Hyundai hat am Mittwoch die vierte Generation seines Vorzeige-SUV Santa Fe vorgestellt. Dies ist Teil der Strategie, die SUV-Palette innerhalb von drei Jahren zu verdoppeln, angesichts der steigenden Nachfrage nach solchen Fahrzeugen auf dem Weltmarkt.
Hyundai gab bekannt, dass man die Zahl der SUV-Modelle bis 2020 auf acht verdoppeln wolle, wobei jedes Modell in fünf Größensegmenten angeboten wird. Das Unternehmen brachte letztes Jahr den kompakten Kona auf den Markt, gefolgt von einem neuen Brennstoffzellenfahrzeug, dem Nexo, das letzten Monat auf der Consumer Electronics Show in Las Vegas vorgestellt wurde.
Das Unternehmen erklärte, dass bis 2020 zwei weitere SUV-Modelle auf den Markt kommen werden – ein größeres als der Santa Fe (Maxcruz) und ein kleineres als der Kona. Hyundai plant zudem, weitere elektrische SUV-Modelle anzubieten, um die Auswahl für Kunden zu erweitern.
„Wir hoffen, dass der neue Santa Fe über den heimischen Markt hinaus einen starken Verkaufserfolg auf der globalen SUV-Bühne erzielen und unser Markenimage eine Stufe höher heben wird“, sagte Lee Kwang-guk, Vizepräsident des Unternehmens, in seiner Präsentation in einem Ausstellungszentrum in Goyang. „Ich bin überzeugt, dass der neue Santa Fe ein Meisterwerk im mittelgroßen SUV-Segment sein wird, das Kunden tief zufriedenstellt und beeindruckt.“
Der designierte Nachfolger und Vize-Vorsitzende Chung Eui-sun treibt den Wandel voran und erweitert das Angebot von Limousinen auf SUVs.
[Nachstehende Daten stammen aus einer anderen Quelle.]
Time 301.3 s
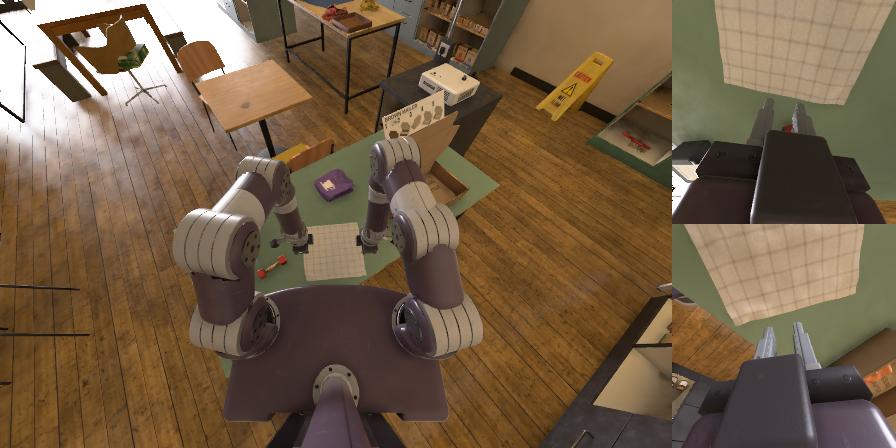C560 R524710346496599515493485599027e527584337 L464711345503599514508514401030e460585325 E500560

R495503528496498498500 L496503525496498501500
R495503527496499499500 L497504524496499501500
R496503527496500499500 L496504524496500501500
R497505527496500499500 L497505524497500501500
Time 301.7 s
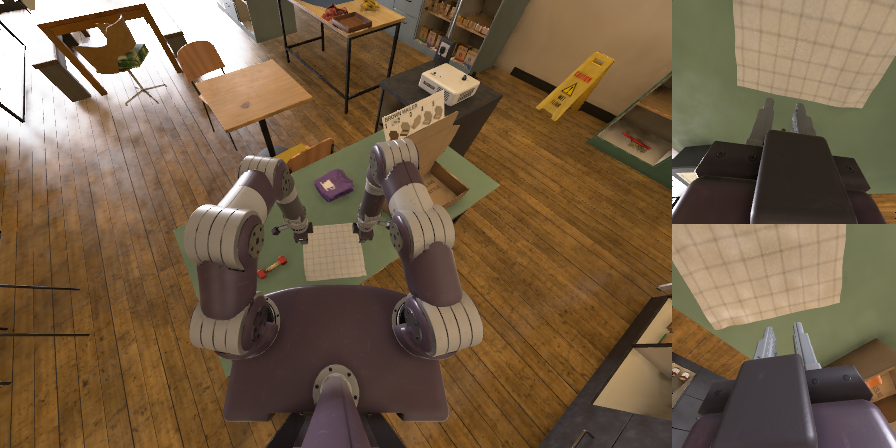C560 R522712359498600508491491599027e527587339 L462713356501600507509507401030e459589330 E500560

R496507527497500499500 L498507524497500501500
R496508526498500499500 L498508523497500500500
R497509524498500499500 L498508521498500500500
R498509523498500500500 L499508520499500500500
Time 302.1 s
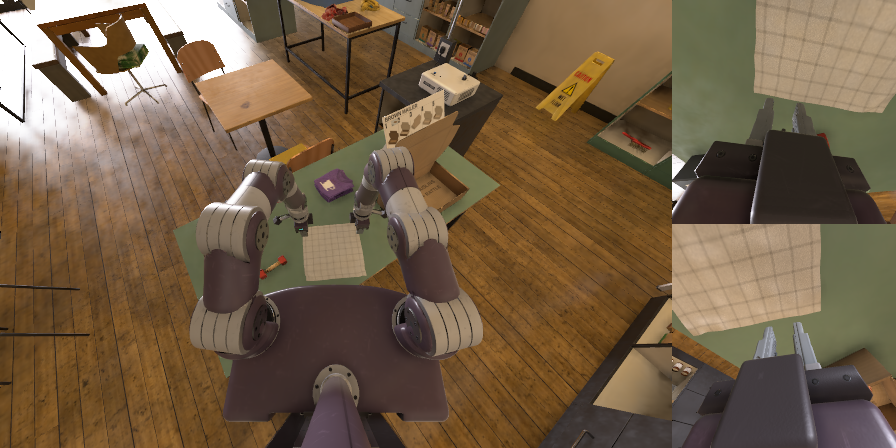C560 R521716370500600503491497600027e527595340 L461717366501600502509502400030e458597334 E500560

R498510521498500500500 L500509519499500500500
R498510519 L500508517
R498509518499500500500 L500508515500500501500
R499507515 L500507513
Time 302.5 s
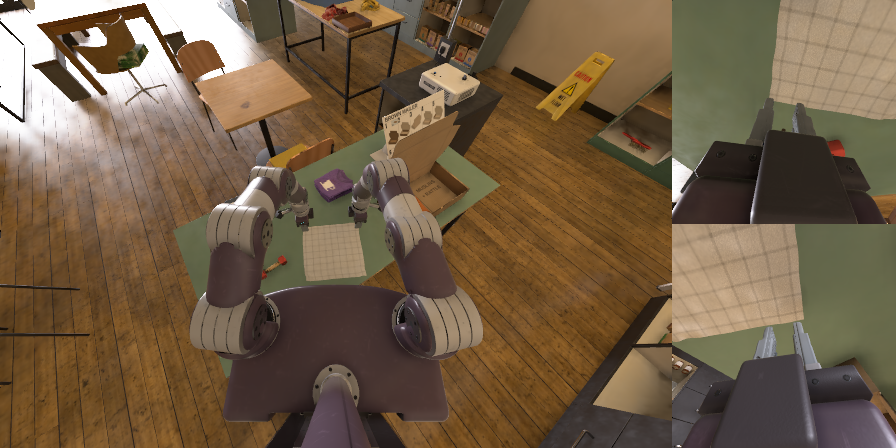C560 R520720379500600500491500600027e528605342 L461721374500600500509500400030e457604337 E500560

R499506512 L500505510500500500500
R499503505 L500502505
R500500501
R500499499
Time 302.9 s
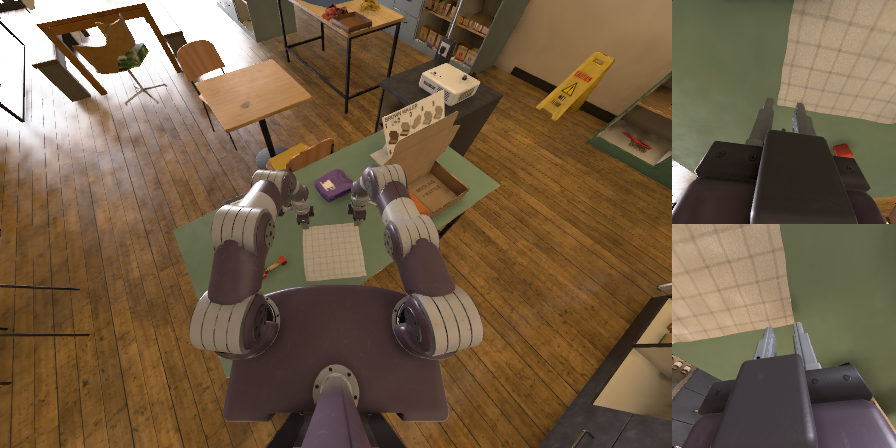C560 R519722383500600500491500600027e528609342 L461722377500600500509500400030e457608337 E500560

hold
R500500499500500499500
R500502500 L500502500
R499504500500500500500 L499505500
Chung präsentierte den Kona im Juni letzten Jahres und nahm im Januar an der Einführungsveranstaltung des Nexo teil.
Analysten zufolge werden SUVs in diesem Jahr der Schlüssel für Hyundais neue Modelle sein. „Der Kona wird im ersten Quartal 2018 exportiert, während die vierte Generation des Santa Fe ebenfalls auf den Markt kommt. Im dritten Quartal folgt das Tucson Facelift, gefolgt vom Genesis SUV und einem A-Segment-SUV im vierten Quartal“, sagte Esther Yim, Analystin bei Samsung Securities.
Die Einführung des neuen SUV erfolgt zu einem Zeitpunkt, an dem der Autohersteller in den USA und China, den beiden größten Märkten der Welt, an Boden verliert – unter anderem aufgrund fehlender neuer Modelle und negativer Stimmung gegenüber südkoreanischen Produkten. Die Verkäufe in China brachen 2017 im Vergleich zum Vorjahr um 27,9 % auf 817.000 Einheiten ein, während die Verkäufe in den USA im gleichen Zeitraum um 11,5 % auf 686.000 zurückgingen.
Die Aktien von Hyundai Motor stiegen am Mittwoch um 4,23 % auf 160.000 Won und machten damit den Verlust von 0,97 % vom Vortag wieder wett.